Till relatives seek accuser’s prosecution in 1955 kidnapping

Apr 22, 2022, 6:47 AM | Updated: 2:49 pm

In this Sept. 22. 1955 photo, Carolyn Bryant rests her head on her husband Roy Bryant's shoulder af...

In this Sept. 22. 1955 photo, Carolyn Bryant rests her head on her husband Roy Bryant's shoulder after she testified in Emmett Till murder court case in Sumner, Miss. Stymied in their calls for a renewed investigation into the murder of Emmett Till, relatives and activists are advocating another possible path toward accountability in Mississippi: They want authorities to launch a kidnapping prosecution against the woman who set off the lynching by accusing the Chicago teen of improper advances in 1955. (AP Photo, File)

(AP Photo, File)

Stymied in their calls for a renewed investigation into the killing of Emmett Till, relatives and activists are advocating another possible path toward accountability in Mississippi: They want authorities to launch a kidnapping prosecution against the woman who set off the lynching by accusing the Black Chicago teen of improper advances in 1955.

Carolyn Bryant Donham was named nearly 67 years ago in a warrant that accused her in Till’s abduction, even before his mangled body was found in a river, FBI records show, yet she was never arrested or brought to trial in a case that shocked the world for its brutality.

Authorities at the time said the woman had two young children and they did not want to bother her.

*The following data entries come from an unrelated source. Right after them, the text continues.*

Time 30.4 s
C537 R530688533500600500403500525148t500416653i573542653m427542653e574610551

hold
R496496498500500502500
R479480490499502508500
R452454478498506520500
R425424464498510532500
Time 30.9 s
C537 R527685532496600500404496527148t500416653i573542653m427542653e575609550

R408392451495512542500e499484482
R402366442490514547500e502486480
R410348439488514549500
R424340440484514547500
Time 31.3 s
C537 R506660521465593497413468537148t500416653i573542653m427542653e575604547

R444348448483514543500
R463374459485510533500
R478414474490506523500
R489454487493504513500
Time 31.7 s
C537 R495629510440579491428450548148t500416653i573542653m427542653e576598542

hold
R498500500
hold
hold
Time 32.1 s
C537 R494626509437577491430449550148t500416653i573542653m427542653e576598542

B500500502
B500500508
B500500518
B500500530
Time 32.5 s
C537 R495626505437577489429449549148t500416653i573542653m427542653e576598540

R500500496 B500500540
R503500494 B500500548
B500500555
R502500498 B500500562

Donham’s then-husband and another man were acquitted of murder.

Make no mistake: Relatives of Till still prefer a murder prosecution. But there is no evidence the kidnapping warrant was ever dismissed, so it could be used to arrest Donham and finally get her before a criminal court, said Jaribu Hill, an attorney working with the Till family.

“This warrant is a stepping stone toward that,” she said. “Because warrants do not expire, we want to see that warrant served on her.”

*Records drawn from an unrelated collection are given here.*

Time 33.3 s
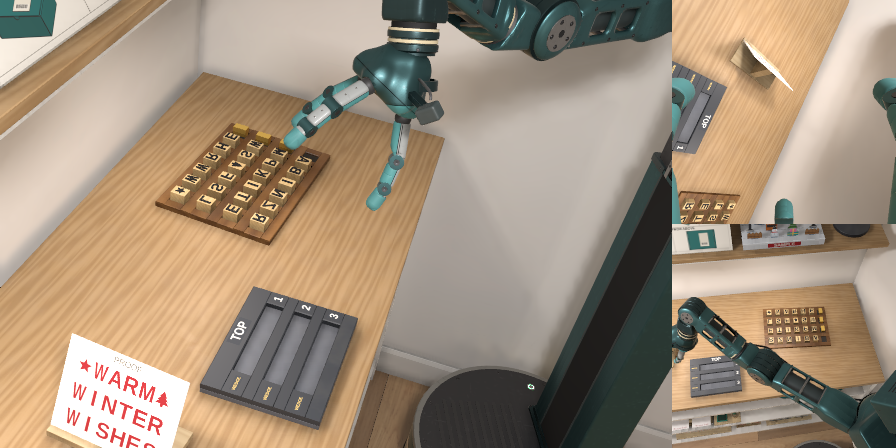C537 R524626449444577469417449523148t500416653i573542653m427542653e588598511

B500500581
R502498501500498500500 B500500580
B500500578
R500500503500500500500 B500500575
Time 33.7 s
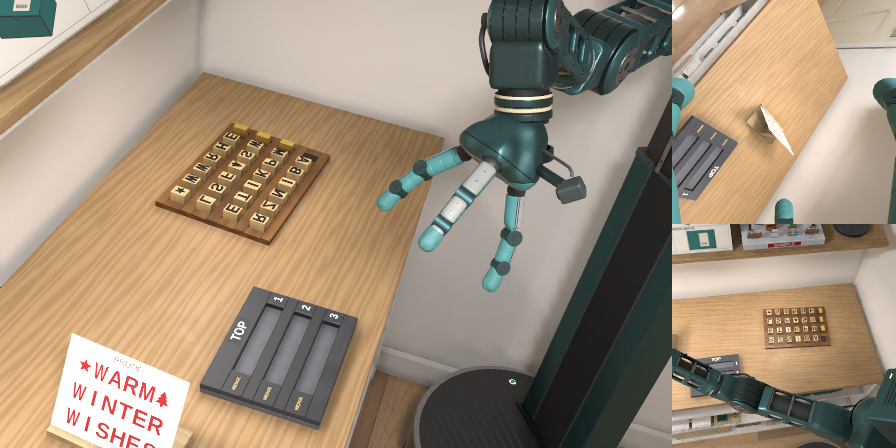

There are plenty of roadblocks. Witnesses have died in the decades since Till was lynched, and it’s unclear what happened to evidence collected by investigators. Even the location of the original warrant is a mystery. It could be in boxes of old courthouse records in Leflore County, Mississippi, where the abduction occurred.

A relative of Till said it’s long past time for someone to arrest Donham in Till’s kidnapping, if not for the slaying itself.

“Mississippi is not the Mississippi of 1955, but it seems to still carry some of that era of protecting the white woman,” said Deborah Watts, a distant cousin of Till who runs the Emmett Till Legacy Foundation.

Now in her late 80s and most recently living in Raleigh, North Carolina, Donham has not commented publicly on calls for her prosecution. She did not seem to know she had been named in an arrest warrant in Till’s abduction until decades later, said Dale Killinger, a retired FBI agent who questioned her more than 15 years ago.

“I think she didn’t recall it,” he said. “She acted surprised.”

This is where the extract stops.